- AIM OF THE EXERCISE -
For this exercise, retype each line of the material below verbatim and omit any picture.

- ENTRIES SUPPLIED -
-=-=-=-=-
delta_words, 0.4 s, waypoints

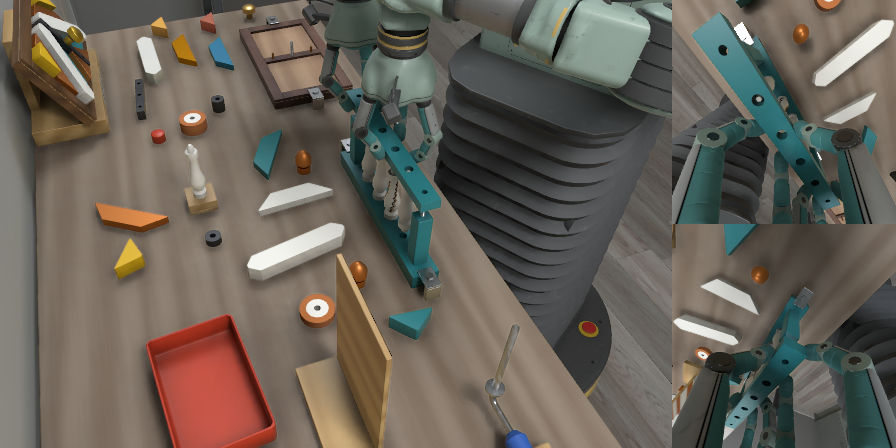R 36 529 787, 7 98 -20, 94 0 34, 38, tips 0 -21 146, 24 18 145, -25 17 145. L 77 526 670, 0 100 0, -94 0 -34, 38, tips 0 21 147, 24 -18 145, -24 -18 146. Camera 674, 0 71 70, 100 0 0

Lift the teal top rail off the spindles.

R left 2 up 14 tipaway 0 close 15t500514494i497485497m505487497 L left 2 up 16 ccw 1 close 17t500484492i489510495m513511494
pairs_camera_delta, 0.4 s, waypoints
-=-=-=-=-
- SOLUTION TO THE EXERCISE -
delta_words, 0.4 s, waypoints

R 36 529 787, 7 98 -20, 94 0 34, 38, tips 0 -21 146, 24 18 145, -25 17 145. L 77 526 670, 0 100 0, -94 0 -34, 38, tips 0 21 147, 24 -18 145, -24 -18 146. Camera 674, 0 71 70, 100 0 0

Lift the teal top rail off the spindles.

R left 2 up 14 tipaway 0 close 15t500514494i497485497m505487497 L left 2 up 16 ccw 1 close 17t500484492i489510495m513511494
pairs_camera_delta, 0.4 s, waypoints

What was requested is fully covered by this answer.